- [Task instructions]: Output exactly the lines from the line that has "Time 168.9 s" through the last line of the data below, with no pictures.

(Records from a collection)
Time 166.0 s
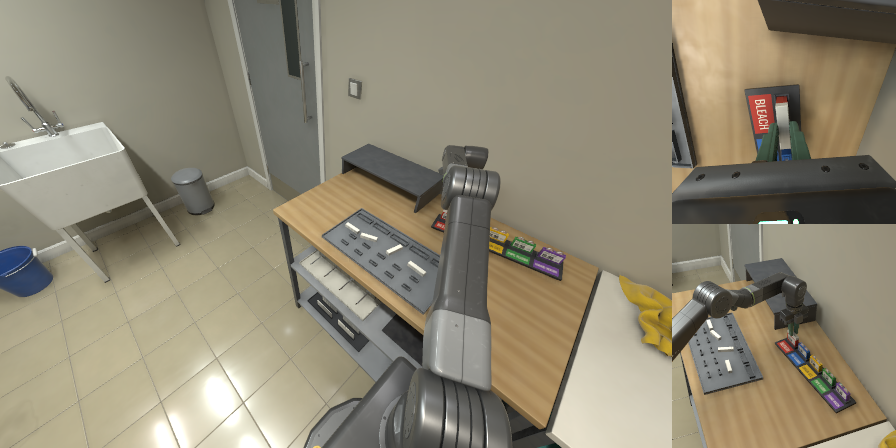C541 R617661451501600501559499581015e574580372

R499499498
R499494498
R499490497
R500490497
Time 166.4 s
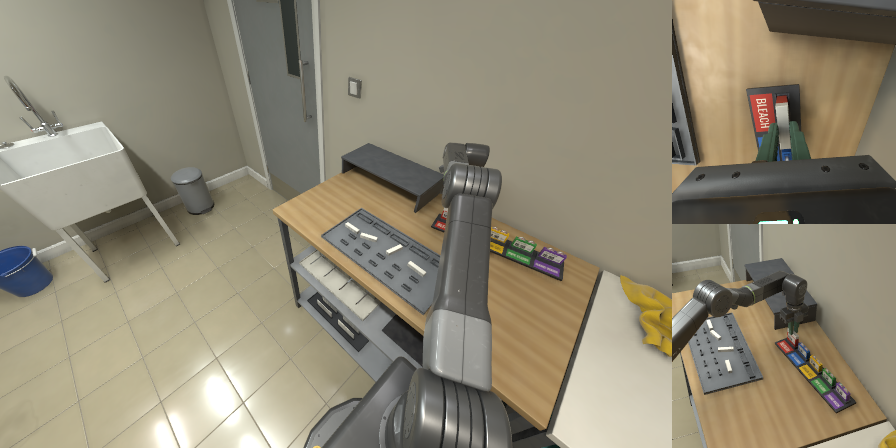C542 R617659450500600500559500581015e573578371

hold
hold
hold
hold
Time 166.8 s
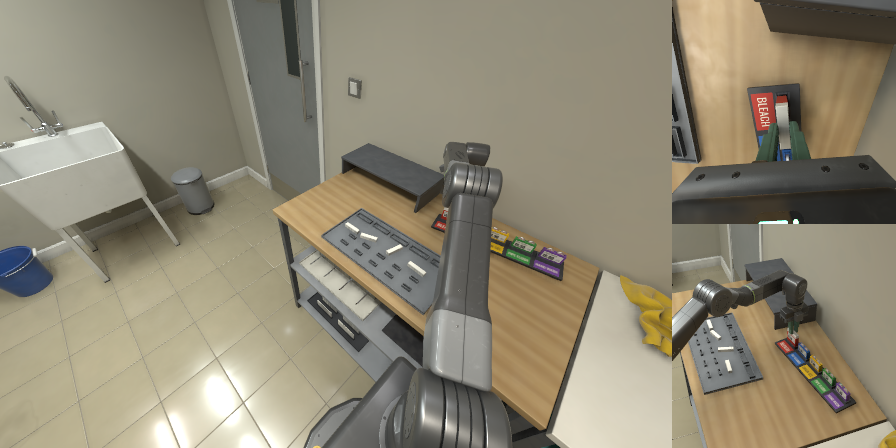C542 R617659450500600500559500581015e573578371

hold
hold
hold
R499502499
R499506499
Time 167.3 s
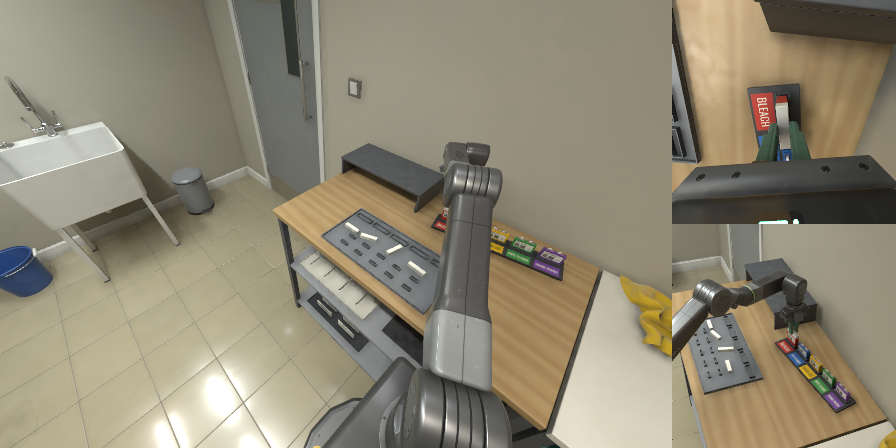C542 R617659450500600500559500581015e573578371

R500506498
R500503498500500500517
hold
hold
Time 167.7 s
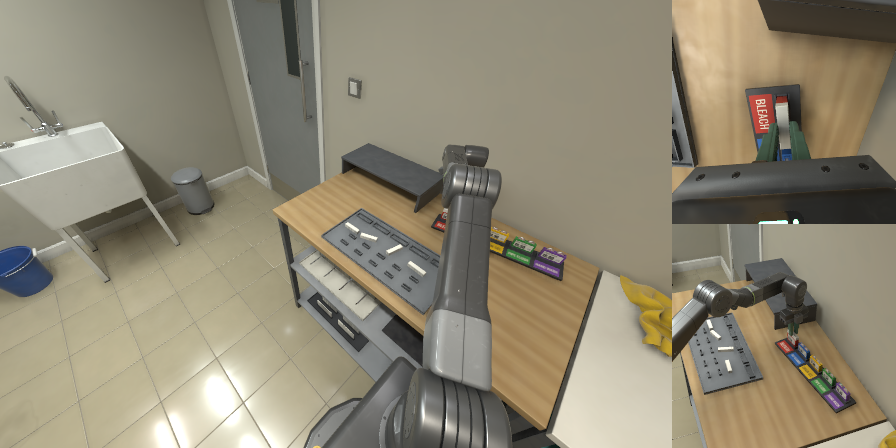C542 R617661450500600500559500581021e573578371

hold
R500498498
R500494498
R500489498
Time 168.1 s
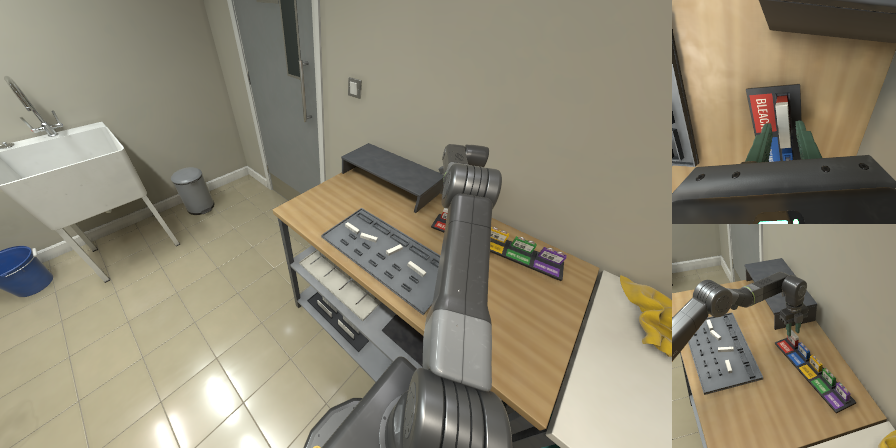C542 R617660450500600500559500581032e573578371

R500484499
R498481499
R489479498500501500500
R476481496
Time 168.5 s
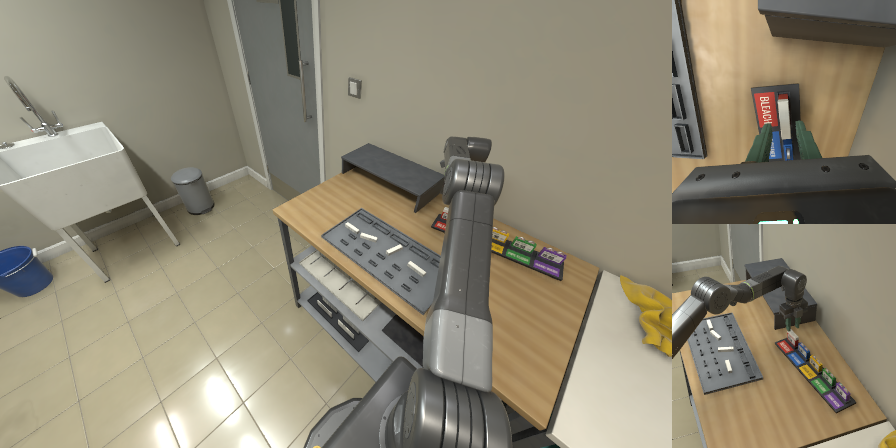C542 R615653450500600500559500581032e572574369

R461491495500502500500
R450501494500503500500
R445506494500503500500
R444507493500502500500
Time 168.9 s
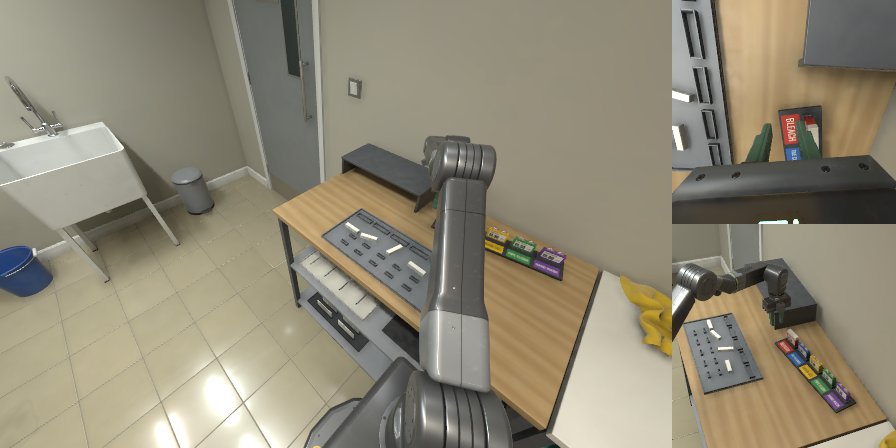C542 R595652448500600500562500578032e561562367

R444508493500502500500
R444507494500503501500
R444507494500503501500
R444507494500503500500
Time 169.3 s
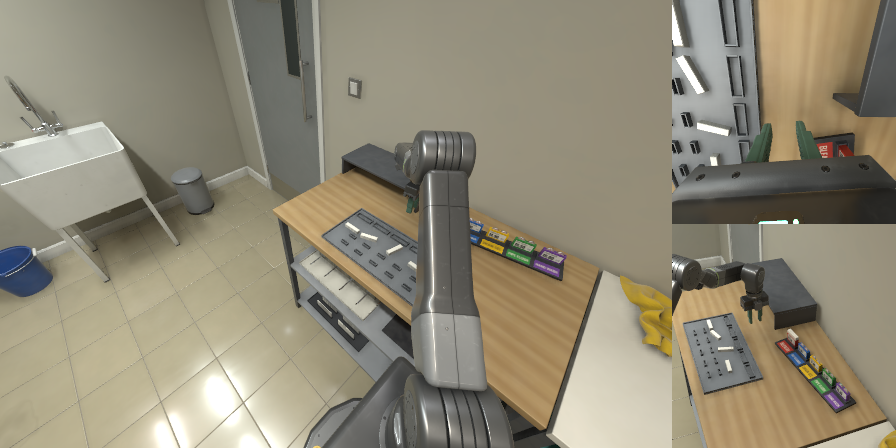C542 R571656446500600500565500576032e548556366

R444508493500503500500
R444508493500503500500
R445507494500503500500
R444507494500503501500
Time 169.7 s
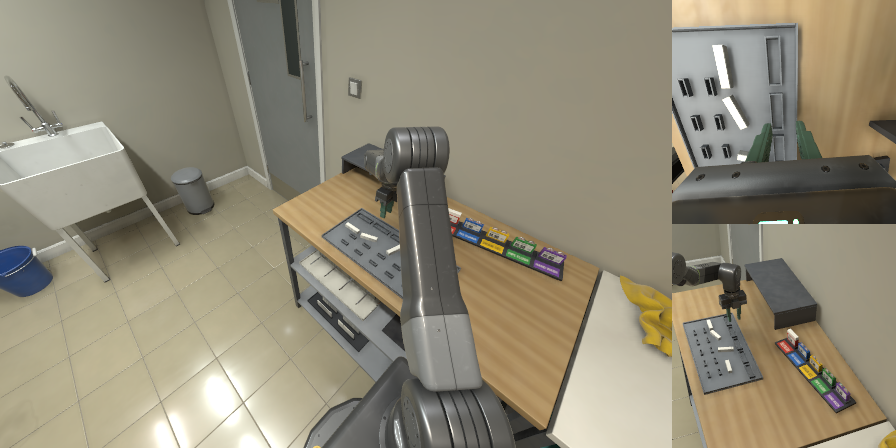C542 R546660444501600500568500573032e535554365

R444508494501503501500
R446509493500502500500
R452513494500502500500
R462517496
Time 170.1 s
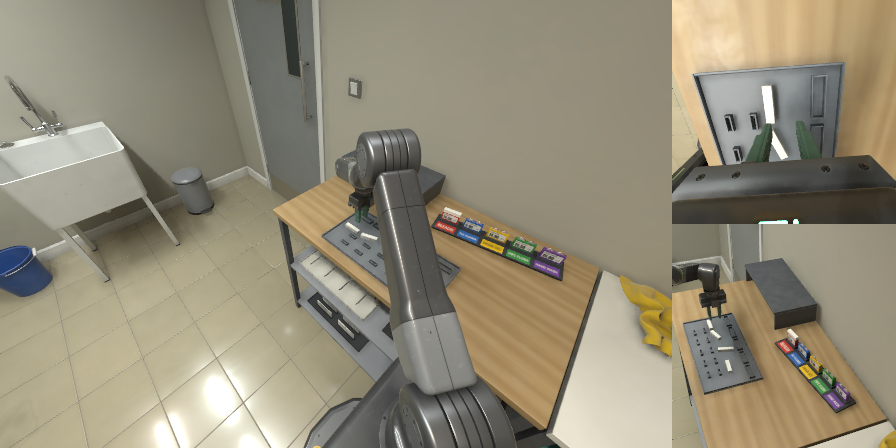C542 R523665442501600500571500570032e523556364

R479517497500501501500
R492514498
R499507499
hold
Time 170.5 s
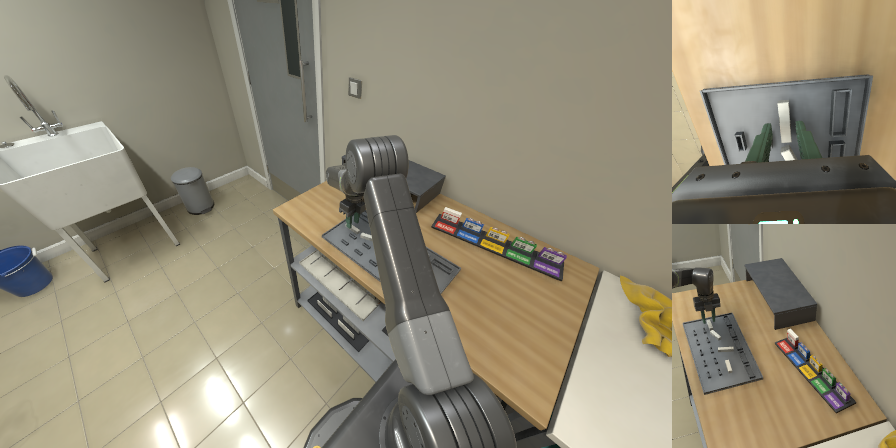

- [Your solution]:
Time 168.9 s
C542 R595652448500600500562500578032e561562367

R444508493500502500500
R444507494500503501500
R444507494500503501500
R444507494500503500500
Time 169.3 s
C542 R571656446500600500565500576032e548556366

R444508493500503500500
R444508493500503500500
R445507494500503500500
R444507494500503501500
Time 169.7 s
C542 R546660444501600500568500573032e535554365

R444508494501503501500
R446509493500502500500
R452513494500502500500
R462517496
Time 170.1 s
C542 R523665442501600500571500570032e523556364

R479517497500501501500
R492514498
R499507499
hold
Time 170.5 s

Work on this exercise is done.